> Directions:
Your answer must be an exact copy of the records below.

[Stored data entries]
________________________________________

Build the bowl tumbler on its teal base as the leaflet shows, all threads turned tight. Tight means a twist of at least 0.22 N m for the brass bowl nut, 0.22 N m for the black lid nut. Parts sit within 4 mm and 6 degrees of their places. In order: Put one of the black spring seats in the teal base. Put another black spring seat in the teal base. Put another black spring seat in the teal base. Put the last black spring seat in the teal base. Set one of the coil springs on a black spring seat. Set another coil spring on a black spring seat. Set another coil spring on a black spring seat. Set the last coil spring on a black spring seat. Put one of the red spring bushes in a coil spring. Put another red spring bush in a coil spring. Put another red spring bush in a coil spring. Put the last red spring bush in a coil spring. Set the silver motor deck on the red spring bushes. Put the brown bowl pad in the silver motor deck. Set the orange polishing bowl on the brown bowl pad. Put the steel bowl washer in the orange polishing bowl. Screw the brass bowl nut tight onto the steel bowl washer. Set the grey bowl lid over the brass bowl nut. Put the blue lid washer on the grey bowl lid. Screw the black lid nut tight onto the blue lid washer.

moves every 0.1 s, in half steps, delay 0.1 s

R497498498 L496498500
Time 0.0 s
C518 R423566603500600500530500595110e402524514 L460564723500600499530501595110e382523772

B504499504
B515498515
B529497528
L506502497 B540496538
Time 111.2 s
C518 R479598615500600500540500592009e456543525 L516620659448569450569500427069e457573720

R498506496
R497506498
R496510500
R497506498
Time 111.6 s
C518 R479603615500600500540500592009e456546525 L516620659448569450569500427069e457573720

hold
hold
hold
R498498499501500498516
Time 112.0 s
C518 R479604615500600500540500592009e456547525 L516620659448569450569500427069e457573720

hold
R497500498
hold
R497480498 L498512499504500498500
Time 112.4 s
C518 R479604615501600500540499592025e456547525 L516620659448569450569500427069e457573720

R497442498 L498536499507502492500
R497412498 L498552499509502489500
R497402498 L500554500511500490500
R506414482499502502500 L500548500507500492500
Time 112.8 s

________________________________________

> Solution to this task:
Build the bowl tumbler on its teal base as the leaflet shows, all threads turned tight. Tight means a twist of at least 0.22 N m for the brass bowl nut, 0.22 N m for the black lid nut. Parts sit within 4 mm and 6 degrees of their places. In order: Put one of the black spring seats in the teal base. Put another black spring seat in the teal base. Put another black spring seat in the teal base. Put the last black spring seat in the teal base. Set one of the coil springs on a black spring seat. Set another coil spring on a black spring seat. Set another coil spring on a black spring seat. Set the last coil spring on a black spring seat. Put one of the red spring bushes in a coil spring. Put another red spring bush in a coil spring. Put another red spring bush in a coil spring. Put the last red spring bush in a coil spring. Set the silver motor deck on the red spring bushes. Put the brown bowl pad in the silver motor deck. Set the orange polishing bowl on the brown bowl pad. Put the steel bowl washer in the orange polishing bowl. Screw the brass bowl nut tight onto the steel bowl washer. Set the grey bowl lid over the brass bowl nut. Put the blue lid washer on the grey bowl lid. Screw the black lid nut tight onto the blue lid washer.

moves every 0.1 s, in half steps, delay 0.1 s

R497498498 L496498500
Time 0.0 s
C518 R423566603500600500530500595110e402524514 L460564723500600499530501595110e382523772

B504499504
B515498515
B529497528
L506502497 B540496538
Time 111.2 s
C518 R479598615500600500540500592009e456543525 L516620659448569450569500427069e457573720

R498506496
R497506498
R496510500
R497506498
Time 111.6 s
C518 R479603615500600500540500592009e456546525 L516620659448569450569500427069e457573720

hold
hold
hold
R498498499501500498516
Time 112.0 s
C518 R479604615500600500540500592009e456547525 L516620659448569450569500427069e457573720

hold
R497500498
hold
R497480498 L498512499504500498500
Time 112.4 s
C518 R479604615501600500540499592025e456547525 L516620659448569450569500427069e457573720

R497442498 L498536499507502492500
R497412498 L498552499509502489500
R497402498 L500554500511500490500
R506414482499502502500 L500548500507500492500
Time 112.8 s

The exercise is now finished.